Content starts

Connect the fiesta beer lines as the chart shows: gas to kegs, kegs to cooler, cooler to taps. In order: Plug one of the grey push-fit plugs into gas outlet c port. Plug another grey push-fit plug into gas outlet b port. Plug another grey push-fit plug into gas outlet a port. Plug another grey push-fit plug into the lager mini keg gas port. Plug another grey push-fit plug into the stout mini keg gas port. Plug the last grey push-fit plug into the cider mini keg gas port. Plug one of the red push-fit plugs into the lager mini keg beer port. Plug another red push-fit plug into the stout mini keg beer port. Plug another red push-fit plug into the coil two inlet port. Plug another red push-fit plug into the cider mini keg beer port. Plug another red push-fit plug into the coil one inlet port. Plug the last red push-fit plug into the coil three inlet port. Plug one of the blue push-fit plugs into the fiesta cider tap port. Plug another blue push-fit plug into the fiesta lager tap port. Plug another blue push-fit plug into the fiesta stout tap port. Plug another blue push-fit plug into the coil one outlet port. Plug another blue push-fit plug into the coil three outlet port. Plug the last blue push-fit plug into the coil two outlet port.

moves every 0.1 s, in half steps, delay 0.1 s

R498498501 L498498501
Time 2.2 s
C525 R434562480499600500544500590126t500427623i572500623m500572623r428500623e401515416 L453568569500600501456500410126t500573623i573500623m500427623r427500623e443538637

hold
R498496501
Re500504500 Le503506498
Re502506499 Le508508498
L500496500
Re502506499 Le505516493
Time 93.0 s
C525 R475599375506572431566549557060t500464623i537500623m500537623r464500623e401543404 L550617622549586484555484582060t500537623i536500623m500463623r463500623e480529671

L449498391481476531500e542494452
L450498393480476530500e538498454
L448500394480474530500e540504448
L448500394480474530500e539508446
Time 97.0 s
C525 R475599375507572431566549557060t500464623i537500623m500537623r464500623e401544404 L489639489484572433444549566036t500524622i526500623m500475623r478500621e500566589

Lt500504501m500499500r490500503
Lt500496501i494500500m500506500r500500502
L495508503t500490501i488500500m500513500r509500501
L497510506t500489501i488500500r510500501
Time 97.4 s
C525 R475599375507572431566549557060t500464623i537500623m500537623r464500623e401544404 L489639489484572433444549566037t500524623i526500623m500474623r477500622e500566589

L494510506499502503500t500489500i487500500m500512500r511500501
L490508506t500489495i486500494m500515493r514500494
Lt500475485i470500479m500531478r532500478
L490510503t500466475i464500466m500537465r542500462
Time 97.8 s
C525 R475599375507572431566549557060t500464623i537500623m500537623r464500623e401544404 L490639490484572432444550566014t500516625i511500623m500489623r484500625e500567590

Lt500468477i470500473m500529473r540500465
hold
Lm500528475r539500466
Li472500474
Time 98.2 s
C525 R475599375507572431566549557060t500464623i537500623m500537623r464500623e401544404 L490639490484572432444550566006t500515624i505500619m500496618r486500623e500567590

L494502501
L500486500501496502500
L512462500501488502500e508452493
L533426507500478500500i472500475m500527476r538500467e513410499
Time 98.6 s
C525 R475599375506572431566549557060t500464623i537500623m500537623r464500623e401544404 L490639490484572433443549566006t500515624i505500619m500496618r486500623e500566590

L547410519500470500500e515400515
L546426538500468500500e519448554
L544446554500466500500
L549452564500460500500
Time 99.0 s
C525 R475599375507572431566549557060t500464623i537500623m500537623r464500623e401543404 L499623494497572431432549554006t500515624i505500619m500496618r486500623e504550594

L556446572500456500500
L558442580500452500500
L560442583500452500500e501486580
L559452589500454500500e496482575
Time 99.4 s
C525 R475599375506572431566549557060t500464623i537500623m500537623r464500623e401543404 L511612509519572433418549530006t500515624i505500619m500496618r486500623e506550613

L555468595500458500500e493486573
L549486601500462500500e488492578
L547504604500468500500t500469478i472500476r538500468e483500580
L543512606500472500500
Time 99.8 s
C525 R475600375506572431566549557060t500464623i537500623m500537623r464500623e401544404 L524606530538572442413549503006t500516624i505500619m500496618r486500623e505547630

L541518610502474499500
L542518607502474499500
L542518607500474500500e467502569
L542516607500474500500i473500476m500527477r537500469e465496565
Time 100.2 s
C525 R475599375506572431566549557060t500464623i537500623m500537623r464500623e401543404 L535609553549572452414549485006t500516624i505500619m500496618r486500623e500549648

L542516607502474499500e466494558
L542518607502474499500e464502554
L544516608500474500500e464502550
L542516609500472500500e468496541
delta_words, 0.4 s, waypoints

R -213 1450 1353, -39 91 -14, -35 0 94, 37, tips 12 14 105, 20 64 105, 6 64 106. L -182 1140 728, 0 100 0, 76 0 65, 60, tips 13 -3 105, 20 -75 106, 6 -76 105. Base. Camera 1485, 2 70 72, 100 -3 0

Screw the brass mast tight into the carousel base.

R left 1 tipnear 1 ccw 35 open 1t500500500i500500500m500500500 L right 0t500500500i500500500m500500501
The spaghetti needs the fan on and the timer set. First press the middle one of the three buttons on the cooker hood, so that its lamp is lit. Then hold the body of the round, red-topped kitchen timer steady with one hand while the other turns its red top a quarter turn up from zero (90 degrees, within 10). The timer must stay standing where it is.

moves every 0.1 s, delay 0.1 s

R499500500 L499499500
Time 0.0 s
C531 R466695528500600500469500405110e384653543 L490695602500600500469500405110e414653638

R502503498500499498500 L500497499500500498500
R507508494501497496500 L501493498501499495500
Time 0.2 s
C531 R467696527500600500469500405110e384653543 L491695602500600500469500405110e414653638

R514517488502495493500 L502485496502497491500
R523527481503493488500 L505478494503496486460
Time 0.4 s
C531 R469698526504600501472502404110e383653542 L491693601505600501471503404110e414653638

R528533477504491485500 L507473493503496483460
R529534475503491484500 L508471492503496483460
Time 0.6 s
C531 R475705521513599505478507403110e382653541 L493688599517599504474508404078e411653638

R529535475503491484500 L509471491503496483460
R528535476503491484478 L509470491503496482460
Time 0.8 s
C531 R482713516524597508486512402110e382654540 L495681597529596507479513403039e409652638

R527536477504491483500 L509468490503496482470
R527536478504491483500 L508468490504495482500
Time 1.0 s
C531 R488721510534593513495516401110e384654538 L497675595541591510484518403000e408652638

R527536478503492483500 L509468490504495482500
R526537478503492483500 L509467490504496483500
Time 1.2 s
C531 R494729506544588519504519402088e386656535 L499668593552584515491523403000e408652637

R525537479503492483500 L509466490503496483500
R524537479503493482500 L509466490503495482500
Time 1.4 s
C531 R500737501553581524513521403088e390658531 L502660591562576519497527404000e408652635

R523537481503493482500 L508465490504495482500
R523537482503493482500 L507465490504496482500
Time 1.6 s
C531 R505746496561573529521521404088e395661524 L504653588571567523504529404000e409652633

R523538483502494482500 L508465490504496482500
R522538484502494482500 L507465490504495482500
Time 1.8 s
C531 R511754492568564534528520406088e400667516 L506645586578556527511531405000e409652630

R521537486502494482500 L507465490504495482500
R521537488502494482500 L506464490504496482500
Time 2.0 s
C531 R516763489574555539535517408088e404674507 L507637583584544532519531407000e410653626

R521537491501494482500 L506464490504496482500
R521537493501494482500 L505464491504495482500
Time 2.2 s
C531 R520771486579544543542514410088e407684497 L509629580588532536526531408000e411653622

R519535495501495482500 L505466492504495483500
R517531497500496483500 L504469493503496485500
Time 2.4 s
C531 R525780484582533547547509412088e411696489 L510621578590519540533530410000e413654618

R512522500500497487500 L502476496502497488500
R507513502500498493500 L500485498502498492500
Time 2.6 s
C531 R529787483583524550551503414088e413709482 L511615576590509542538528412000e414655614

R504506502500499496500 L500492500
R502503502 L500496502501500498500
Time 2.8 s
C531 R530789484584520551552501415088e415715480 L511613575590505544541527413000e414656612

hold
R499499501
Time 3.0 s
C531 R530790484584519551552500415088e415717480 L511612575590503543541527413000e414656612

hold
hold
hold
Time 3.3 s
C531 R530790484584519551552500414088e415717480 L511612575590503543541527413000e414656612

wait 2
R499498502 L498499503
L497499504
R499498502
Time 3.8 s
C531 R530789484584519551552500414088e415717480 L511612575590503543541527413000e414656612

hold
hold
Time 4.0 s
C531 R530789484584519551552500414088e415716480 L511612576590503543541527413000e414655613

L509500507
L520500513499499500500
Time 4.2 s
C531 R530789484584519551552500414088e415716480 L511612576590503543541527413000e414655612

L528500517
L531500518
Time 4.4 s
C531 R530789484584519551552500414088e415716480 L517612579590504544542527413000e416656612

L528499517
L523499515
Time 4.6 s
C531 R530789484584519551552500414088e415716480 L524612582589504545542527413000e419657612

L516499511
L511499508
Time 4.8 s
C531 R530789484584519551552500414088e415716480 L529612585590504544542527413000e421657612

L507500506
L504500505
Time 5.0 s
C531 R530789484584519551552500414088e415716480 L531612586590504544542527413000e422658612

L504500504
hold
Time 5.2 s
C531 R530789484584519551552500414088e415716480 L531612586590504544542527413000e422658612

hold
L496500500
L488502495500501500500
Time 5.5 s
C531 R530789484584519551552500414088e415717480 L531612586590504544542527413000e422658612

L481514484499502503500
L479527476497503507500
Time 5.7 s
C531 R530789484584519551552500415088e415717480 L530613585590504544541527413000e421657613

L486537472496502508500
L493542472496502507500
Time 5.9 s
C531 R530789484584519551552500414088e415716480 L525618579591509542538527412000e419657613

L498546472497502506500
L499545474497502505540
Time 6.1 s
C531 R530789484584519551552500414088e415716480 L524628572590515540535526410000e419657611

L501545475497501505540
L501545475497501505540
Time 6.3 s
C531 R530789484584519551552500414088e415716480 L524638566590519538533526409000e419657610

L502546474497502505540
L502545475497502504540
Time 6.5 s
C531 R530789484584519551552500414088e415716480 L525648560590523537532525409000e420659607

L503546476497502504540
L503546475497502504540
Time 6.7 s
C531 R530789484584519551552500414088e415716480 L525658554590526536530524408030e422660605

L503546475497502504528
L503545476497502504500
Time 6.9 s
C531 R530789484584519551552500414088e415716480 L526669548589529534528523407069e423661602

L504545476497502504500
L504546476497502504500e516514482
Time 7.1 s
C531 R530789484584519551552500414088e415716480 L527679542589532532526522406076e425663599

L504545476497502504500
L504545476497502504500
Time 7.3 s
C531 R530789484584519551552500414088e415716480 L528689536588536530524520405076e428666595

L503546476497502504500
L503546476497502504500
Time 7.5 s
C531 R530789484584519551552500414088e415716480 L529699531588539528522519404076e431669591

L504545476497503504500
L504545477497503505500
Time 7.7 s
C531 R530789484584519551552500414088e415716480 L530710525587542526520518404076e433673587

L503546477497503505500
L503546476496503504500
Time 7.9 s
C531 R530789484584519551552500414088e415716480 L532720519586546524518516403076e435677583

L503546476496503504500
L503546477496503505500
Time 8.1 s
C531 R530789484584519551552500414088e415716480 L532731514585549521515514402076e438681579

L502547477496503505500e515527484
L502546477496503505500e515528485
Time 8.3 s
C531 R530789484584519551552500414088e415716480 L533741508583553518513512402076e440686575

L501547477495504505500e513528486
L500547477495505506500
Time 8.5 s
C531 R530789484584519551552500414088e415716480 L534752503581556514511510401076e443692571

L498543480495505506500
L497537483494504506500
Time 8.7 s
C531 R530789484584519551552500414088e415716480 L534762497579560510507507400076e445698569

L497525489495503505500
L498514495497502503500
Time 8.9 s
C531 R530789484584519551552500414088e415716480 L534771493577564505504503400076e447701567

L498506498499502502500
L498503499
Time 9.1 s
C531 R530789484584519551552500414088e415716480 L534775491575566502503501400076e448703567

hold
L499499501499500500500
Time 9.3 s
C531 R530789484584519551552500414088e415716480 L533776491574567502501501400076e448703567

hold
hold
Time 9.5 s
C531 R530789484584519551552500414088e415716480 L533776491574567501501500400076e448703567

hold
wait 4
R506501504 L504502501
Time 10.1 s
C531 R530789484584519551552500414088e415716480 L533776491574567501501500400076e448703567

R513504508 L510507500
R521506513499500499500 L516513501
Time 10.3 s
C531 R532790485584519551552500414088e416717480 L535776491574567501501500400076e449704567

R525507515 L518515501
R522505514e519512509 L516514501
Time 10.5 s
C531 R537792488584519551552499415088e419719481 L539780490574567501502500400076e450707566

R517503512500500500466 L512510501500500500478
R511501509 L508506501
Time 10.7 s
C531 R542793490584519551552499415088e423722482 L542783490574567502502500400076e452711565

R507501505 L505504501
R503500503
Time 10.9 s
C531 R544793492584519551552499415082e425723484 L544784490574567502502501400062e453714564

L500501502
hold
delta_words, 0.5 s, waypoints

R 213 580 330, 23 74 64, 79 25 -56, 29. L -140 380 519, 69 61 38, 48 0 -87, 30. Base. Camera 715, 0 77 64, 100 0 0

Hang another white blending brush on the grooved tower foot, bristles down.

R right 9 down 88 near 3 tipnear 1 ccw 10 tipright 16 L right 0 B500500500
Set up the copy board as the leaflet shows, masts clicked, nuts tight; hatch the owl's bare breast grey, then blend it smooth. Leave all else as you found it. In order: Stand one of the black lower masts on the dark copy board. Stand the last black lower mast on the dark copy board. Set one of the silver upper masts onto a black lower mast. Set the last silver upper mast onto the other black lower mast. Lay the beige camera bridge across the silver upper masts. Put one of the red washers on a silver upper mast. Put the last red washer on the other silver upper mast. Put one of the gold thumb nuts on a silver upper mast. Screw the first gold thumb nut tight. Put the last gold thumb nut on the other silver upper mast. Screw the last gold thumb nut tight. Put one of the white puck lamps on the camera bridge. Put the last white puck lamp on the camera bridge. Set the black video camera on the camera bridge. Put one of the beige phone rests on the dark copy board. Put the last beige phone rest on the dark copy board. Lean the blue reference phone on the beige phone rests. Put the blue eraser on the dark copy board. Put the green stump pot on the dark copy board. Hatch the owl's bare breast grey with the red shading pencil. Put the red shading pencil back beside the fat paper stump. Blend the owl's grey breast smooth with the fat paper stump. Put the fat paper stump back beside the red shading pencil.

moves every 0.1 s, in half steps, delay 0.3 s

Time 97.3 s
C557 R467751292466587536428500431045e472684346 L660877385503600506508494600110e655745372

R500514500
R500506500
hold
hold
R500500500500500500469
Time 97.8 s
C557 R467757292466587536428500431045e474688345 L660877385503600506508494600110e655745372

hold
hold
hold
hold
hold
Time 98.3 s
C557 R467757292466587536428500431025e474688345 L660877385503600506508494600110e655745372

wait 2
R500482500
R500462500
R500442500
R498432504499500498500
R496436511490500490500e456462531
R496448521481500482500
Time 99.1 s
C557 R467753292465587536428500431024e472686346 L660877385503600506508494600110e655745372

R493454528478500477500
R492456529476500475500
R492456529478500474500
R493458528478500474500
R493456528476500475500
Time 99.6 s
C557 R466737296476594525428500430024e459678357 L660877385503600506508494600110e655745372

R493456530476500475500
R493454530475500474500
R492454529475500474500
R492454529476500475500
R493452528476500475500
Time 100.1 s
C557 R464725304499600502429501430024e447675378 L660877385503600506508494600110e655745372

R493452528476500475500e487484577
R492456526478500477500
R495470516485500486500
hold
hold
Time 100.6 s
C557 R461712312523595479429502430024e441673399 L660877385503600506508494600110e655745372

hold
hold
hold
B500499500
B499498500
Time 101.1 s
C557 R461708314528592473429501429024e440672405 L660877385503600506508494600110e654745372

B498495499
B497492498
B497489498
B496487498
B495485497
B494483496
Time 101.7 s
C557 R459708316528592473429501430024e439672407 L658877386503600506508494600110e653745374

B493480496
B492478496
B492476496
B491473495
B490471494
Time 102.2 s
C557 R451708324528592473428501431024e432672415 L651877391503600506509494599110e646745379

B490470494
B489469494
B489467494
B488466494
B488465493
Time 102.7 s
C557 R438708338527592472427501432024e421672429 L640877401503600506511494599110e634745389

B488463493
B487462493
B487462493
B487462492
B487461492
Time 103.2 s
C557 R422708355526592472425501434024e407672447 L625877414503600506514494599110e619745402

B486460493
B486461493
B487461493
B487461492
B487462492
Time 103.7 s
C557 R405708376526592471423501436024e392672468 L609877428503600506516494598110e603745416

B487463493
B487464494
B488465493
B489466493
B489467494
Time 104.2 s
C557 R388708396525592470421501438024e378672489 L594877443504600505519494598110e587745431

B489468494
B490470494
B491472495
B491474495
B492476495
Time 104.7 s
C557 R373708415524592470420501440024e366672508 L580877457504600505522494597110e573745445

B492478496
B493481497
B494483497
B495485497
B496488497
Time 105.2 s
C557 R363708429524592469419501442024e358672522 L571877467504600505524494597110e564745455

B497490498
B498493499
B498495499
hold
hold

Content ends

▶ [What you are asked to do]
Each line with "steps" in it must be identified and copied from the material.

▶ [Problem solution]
moves every 0.1 s, in half steps, delay 0.1 s
moves every 0.1 s, in half steps, delay 0.3 s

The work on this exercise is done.